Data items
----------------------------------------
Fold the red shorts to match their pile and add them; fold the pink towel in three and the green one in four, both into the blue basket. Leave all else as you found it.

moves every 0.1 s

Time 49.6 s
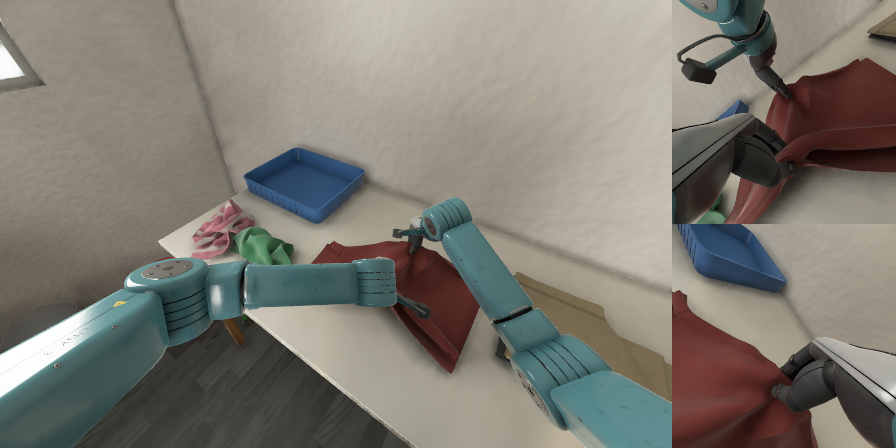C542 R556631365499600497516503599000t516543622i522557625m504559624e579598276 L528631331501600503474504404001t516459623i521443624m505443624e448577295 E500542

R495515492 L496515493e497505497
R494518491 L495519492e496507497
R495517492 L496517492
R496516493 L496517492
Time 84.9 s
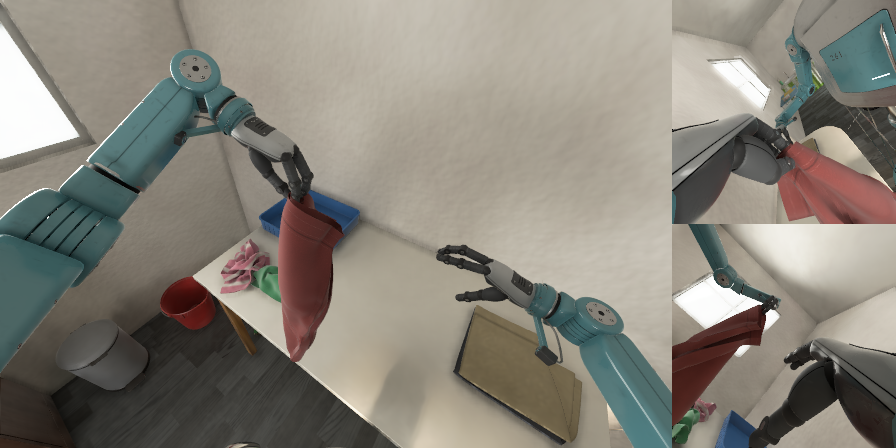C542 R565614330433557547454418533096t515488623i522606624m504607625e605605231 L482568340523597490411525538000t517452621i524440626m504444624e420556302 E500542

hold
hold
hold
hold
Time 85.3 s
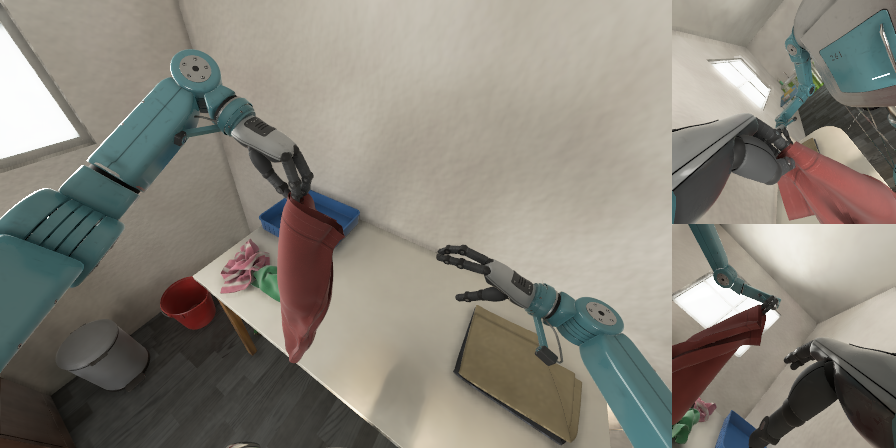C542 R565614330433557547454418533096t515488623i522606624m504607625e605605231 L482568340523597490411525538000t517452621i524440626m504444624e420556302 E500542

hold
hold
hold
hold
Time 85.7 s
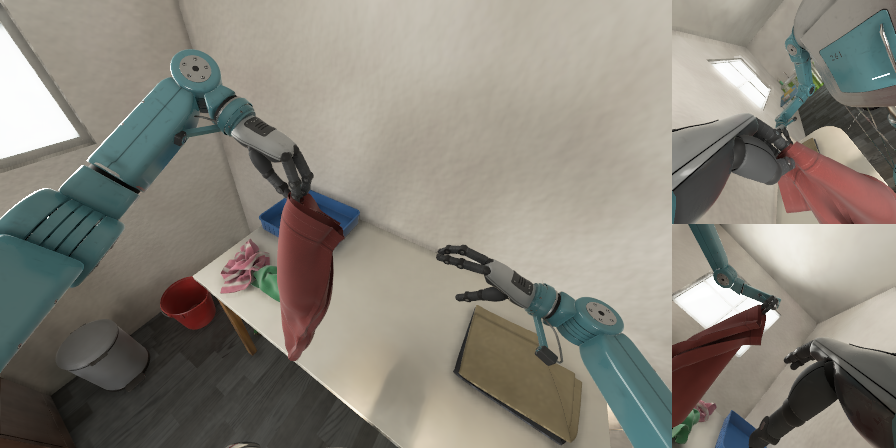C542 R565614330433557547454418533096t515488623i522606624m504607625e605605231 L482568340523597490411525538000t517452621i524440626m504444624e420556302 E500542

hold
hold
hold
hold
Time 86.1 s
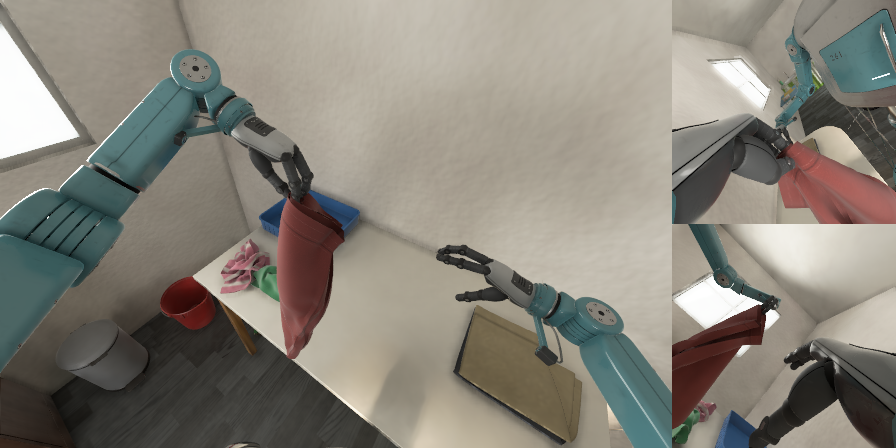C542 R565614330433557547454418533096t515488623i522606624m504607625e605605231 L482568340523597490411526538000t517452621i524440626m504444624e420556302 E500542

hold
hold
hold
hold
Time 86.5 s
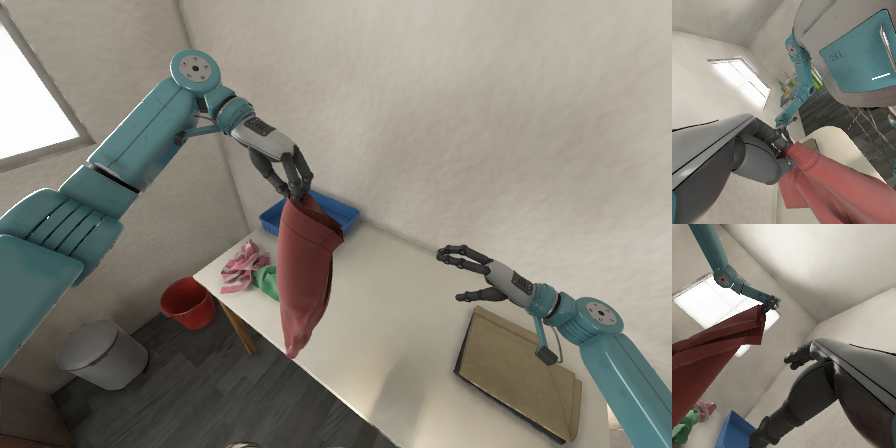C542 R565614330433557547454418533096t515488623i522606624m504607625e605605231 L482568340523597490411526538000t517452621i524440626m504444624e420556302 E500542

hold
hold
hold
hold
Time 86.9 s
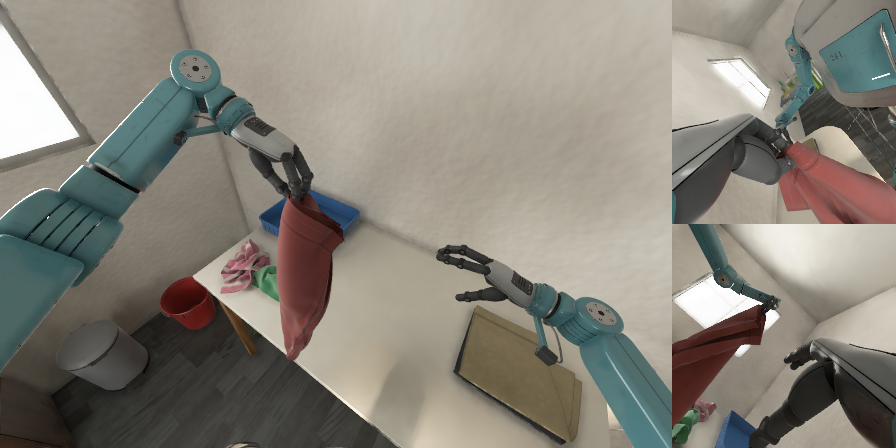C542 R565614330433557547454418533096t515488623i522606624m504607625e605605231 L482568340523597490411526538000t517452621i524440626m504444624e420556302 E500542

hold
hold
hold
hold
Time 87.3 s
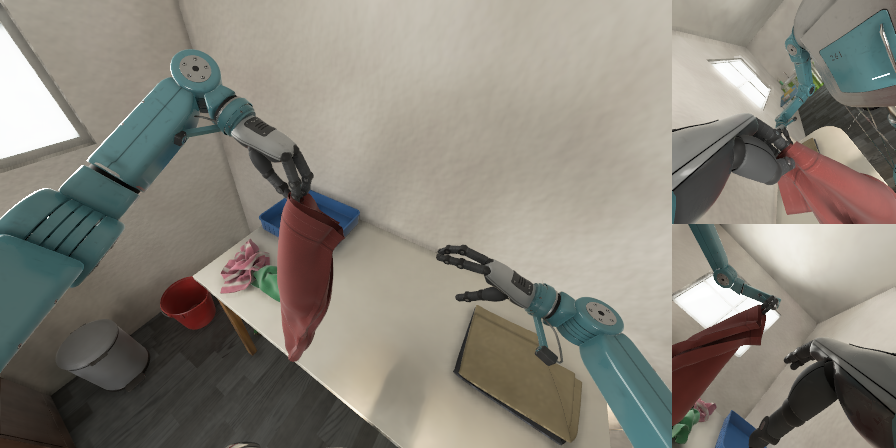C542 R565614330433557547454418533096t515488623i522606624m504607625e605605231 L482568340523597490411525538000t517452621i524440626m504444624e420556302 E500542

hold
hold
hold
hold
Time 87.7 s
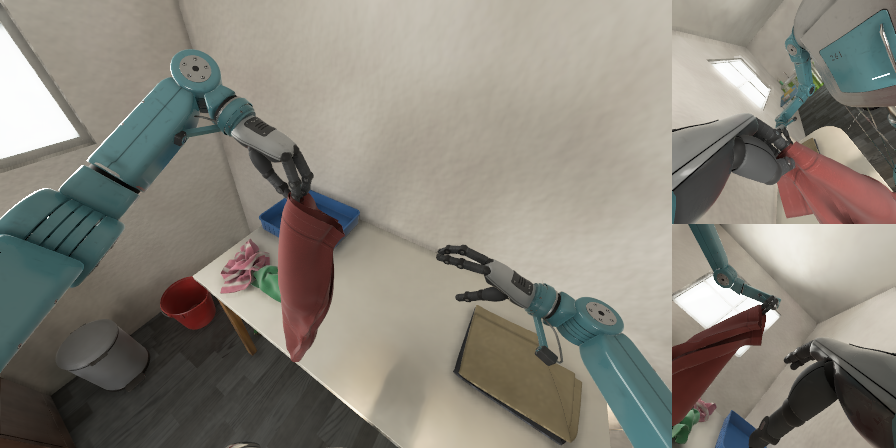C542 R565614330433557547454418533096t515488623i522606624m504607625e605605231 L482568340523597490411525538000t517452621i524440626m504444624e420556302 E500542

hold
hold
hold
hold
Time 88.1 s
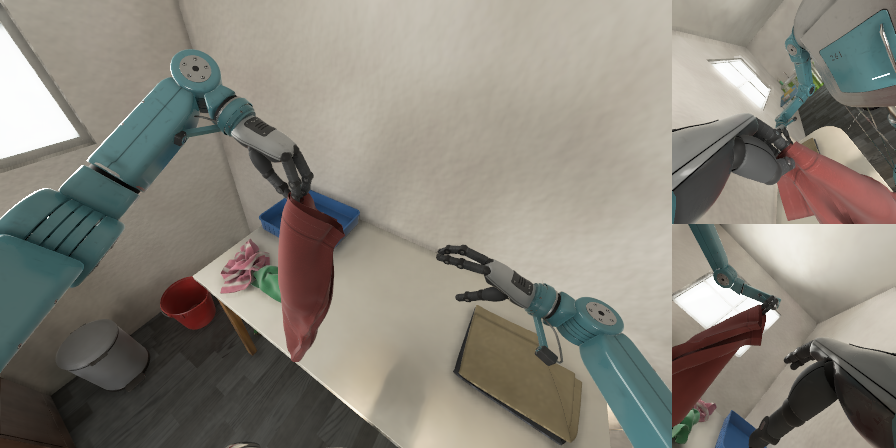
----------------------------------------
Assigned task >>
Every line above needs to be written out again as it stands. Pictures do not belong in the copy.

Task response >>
Fold the red shorts to match their pile and add them; fold the pink towel in three and the green one in four, both into the blue basket. Leave all else as you found it.

moves every 0.1 s

Time 49.6 s
C542 R556631365499600497516503599000t516543622i522557625m504559624e579598276 L528631331501600503474504404001t516459623i521443624m505443624e448577295 E500542

R495515492 L496515493e497505497
R494518491 L495519492e496507497
R495517492 L496517492
R496516493 L496517492
Time 84.9 s
C542 R565614330433557547454418533096t515488623i522606624m504607625e605605231 L482568340523597490411525538000t517452621i524440626m504444624e420556302 E500542

hold
hold
hold
hold
Time 85.3 s
C542 R565614330433557547454418533096t515488623i522606624m504607625e605605231 L482568340523597490411525538000t517452621i524440626m504444624e420556302 E500542

hold
hold
hold
hold
Time 85.7 s
C542 R565614330433557547454418533096t515488623i522606624m504607625e605605231 L482568340523597490411525538000t517452621i524440626m504444624e420556302 E500542

hold
hold
hold
hold
Time 86.1 s
C542 R565614330433557547454418533096t515488623i522606624m504607625e605605231 L482568340523597490411526538000t517452621i524440626m504444624e420556302 E500542

hold
hold
hold
hold
Time 86.5 s
C542 R565614330433557547454418533096t515488623i522606624m504607625e605605231 L482568340523597490411526538000t517452621i524440626m504444624e420556302 E500542

hold
hold
hold
hold
Time 86.9 s
C542 R565614330433557547454418533096t515488623i522606624m504607625e605605231 L482568340523597490411526538000t517452621i524440626m504444624e420556302 E500542

hold
hold
hold
hold
Time 87.3 s
C542 R565614330433557547454418533096t515488623i522606624m504607625e605605231 L482568340523597490411525538000t517452621i524440626m504444624e420556302 E500542

hold
hold
hold
hold
Time 87.7 s
C542 R565614330433557547454418533096t515488623i522606624m504607625e605605231 L482568340523597490411525538000t517452621i524440626m504444624e420556302 E500542

hold
hold
hold
hold
Time 88.1 s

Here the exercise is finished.